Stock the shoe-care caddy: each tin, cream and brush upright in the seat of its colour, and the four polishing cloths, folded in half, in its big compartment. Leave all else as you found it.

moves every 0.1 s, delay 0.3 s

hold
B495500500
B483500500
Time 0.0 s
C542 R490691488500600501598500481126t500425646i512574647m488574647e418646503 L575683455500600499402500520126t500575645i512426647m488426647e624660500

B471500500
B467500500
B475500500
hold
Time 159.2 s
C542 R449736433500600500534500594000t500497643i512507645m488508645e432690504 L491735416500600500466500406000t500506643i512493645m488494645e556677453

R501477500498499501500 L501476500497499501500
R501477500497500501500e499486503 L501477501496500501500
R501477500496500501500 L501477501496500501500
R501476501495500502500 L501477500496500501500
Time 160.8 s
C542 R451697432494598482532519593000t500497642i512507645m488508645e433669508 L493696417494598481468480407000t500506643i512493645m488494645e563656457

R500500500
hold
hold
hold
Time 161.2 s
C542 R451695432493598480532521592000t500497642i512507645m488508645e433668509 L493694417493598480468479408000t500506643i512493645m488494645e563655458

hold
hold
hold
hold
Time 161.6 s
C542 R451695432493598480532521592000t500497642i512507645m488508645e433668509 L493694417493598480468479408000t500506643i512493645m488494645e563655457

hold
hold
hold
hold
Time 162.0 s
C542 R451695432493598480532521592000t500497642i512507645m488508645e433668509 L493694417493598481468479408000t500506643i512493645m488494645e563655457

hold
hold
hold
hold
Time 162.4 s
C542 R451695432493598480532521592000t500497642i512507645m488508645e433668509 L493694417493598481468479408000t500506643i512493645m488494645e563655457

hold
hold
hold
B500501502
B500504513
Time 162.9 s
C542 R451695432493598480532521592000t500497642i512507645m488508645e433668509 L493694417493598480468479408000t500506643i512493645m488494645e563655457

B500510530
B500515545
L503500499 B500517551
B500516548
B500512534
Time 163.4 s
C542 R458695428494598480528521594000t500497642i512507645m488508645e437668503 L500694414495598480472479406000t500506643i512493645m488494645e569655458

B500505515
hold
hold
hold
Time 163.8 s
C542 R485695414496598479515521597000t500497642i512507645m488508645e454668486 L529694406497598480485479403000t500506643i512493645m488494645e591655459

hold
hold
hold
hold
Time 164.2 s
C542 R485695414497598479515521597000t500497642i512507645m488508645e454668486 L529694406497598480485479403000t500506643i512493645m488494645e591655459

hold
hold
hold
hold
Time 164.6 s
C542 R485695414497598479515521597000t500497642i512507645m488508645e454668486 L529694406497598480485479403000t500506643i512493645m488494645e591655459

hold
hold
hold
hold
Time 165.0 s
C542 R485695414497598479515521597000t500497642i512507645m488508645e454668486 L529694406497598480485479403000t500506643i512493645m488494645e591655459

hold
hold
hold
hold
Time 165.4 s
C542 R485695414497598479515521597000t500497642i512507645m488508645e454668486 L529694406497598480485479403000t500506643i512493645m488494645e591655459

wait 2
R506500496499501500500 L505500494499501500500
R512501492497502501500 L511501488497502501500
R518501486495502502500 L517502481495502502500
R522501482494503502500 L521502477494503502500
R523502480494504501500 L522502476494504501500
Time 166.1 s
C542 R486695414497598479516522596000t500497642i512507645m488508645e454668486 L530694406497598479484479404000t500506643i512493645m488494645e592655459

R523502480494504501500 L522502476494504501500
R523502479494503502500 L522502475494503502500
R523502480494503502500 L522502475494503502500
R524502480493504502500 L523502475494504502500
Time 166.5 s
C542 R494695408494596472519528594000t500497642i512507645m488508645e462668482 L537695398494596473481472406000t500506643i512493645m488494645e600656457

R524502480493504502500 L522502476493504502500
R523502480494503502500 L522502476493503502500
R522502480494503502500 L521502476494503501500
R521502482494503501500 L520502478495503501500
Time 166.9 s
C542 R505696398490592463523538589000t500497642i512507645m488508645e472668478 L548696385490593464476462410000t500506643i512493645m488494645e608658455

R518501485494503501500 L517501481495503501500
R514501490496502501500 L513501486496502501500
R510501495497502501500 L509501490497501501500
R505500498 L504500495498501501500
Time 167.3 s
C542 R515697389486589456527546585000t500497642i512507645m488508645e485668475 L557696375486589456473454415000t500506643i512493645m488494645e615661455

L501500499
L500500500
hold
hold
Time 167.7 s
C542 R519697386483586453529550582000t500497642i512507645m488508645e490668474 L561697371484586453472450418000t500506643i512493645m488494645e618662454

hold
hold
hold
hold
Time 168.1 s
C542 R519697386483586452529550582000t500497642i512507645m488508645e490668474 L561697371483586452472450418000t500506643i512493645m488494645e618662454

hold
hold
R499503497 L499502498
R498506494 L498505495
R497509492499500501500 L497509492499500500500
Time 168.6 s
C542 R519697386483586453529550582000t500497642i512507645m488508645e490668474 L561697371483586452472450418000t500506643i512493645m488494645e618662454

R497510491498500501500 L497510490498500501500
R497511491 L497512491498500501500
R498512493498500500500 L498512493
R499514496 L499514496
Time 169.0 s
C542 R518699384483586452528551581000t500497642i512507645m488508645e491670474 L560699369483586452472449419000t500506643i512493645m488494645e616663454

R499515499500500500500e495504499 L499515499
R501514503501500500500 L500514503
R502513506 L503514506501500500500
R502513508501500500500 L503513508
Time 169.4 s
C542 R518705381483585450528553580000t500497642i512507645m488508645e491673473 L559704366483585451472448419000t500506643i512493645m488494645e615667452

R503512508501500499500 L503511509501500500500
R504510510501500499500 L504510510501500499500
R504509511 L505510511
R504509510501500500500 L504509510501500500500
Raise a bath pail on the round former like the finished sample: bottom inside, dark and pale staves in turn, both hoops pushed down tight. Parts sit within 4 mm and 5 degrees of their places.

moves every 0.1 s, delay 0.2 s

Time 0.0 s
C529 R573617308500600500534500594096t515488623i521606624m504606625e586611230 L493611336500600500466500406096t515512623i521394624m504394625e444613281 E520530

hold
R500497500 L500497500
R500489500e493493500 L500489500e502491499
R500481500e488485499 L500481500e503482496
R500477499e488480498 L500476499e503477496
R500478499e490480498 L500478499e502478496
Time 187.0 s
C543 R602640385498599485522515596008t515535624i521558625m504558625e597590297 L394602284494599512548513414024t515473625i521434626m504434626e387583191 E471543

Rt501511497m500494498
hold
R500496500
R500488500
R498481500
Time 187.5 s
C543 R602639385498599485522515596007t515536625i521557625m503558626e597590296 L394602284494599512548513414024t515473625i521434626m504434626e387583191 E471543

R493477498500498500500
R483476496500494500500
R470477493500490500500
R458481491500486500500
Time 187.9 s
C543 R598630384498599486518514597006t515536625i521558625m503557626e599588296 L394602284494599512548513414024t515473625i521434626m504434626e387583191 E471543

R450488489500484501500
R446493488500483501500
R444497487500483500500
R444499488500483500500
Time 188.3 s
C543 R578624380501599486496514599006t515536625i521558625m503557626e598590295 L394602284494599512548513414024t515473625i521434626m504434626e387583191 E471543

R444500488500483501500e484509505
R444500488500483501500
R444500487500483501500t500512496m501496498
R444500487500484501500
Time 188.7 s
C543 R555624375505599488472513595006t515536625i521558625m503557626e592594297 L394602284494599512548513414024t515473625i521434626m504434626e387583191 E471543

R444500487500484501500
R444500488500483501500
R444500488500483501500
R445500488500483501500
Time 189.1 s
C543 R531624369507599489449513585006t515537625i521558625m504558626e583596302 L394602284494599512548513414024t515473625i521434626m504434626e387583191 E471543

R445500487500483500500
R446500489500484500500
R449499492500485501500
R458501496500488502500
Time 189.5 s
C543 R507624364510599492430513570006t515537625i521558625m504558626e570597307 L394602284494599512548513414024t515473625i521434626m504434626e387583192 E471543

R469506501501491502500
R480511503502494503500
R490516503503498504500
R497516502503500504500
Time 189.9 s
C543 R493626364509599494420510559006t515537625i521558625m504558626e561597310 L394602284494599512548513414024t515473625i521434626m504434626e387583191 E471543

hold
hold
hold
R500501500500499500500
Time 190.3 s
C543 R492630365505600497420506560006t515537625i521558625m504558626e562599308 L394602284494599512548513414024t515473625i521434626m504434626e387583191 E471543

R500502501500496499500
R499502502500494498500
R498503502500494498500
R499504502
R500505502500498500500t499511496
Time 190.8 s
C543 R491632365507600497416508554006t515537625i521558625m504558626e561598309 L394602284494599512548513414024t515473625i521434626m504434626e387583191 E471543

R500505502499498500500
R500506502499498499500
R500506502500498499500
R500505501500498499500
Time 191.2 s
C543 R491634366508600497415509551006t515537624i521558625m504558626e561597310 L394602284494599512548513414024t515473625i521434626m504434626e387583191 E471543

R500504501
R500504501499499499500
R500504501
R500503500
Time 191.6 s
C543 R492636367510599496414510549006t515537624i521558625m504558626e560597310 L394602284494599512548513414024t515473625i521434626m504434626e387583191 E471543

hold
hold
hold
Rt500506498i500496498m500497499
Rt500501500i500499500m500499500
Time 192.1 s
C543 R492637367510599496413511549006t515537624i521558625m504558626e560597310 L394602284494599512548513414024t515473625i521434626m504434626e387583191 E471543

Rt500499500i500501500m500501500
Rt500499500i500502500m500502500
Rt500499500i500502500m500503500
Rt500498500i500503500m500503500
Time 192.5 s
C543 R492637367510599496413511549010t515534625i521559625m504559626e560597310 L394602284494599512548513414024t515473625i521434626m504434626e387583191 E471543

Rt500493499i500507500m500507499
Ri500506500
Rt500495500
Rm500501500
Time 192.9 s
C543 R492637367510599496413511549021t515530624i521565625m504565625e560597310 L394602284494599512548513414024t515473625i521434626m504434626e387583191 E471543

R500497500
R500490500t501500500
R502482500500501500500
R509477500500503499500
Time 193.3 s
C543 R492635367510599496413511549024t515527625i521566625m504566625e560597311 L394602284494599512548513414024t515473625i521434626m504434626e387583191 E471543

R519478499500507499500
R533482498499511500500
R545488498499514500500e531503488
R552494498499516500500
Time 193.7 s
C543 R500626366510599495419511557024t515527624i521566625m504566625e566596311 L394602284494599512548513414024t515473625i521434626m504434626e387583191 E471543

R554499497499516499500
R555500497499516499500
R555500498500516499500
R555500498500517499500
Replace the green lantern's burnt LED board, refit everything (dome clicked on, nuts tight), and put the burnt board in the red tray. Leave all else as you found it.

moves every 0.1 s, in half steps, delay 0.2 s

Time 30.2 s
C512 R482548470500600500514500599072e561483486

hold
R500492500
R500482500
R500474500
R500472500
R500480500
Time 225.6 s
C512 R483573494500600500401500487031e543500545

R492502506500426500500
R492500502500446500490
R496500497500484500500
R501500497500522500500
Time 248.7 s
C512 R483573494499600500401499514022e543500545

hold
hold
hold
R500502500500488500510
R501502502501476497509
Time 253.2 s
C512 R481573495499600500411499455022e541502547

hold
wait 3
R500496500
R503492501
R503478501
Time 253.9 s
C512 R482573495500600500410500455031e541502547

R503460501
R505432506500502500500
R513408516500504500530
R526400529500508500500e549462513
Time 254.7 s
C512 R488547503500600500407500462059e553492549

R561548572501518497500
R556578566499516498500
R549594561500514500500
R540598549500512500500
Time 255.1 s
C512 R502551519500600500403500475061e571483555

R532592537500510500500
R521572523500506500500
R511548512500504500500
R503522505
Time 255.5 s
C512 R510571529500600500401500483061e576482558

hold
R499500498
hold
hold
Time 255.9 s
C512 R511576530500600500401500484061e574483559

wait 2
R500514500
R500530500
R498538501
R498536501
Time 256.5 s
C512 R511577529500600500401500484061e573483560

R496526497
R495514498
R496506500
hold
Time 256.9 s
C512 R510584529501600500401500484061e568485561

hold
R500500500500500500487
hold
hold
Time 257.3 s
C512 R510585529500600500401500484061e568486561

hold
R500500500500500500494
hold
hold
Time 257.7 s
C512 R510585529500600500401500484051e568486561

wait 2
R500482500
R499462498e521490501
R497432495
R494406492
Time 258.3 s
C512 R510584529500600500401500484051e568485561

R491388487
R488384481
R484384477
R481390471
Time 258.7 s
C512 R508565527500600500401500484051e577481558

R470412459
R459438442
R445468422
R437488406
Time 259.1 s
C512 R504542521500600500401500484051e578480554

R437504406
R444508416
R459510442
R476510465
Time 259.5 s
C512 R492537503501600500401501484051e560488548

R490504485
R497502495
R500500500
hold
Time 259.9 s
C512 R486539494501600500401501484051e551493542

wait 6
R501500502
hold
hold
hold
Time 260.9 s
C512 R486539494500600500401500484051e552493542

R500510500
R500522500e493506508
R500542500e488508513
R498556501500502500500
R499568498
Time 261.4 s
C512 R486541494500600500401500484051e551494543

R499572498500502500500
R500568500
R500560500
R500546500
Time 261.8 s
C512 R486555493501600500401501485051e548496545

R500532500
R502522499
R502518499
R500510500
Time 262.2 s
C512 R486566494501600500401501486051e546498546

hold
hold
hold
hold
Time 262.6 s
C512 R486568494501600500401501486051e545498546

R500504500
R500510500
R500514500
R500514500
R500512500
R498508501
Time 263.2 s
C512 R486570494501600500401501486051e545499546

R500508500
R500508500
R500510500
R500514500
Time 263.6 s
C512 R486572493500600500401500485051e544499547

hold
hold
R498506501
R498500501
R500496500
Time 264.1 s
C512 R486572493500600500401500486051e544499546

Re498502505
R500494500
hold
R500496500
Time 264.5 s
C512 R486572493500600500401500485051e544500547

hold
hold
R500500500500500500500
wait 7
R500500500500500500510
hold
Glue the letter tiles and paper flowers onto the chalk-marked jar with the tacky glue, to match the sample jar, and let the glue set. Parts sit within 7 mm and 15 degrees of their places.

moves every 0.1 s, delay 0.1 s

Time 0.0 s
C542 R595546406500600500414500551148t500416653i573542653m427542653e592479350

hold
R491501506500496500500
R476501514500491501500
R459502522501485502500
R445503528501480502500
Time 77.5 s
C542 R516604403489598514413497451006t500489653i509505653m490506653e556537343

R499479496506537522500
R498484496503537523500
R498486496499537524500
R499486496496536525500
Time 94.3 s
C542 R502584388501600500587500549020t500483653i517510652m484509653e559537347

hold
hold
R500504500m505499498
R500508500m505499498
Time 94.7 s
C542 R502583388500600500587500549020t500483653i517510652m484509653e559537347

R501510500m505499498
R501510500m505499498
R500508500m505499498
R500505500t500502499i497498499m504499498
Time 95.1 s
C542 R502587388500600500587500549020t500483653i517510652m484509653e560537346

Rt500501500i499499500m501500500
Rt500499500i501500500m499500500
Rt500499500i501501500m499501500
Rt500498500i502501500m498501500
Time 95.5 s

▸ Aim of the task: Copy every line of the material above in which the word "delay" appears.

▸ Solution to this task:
moves every 0.1 s, delay 0.3 s
moves every 0.1 s, delay 0.2 s
moves every 0.1 s, in half steps, delay 0.2 s
moves every 0.1 s, delay 0.1 s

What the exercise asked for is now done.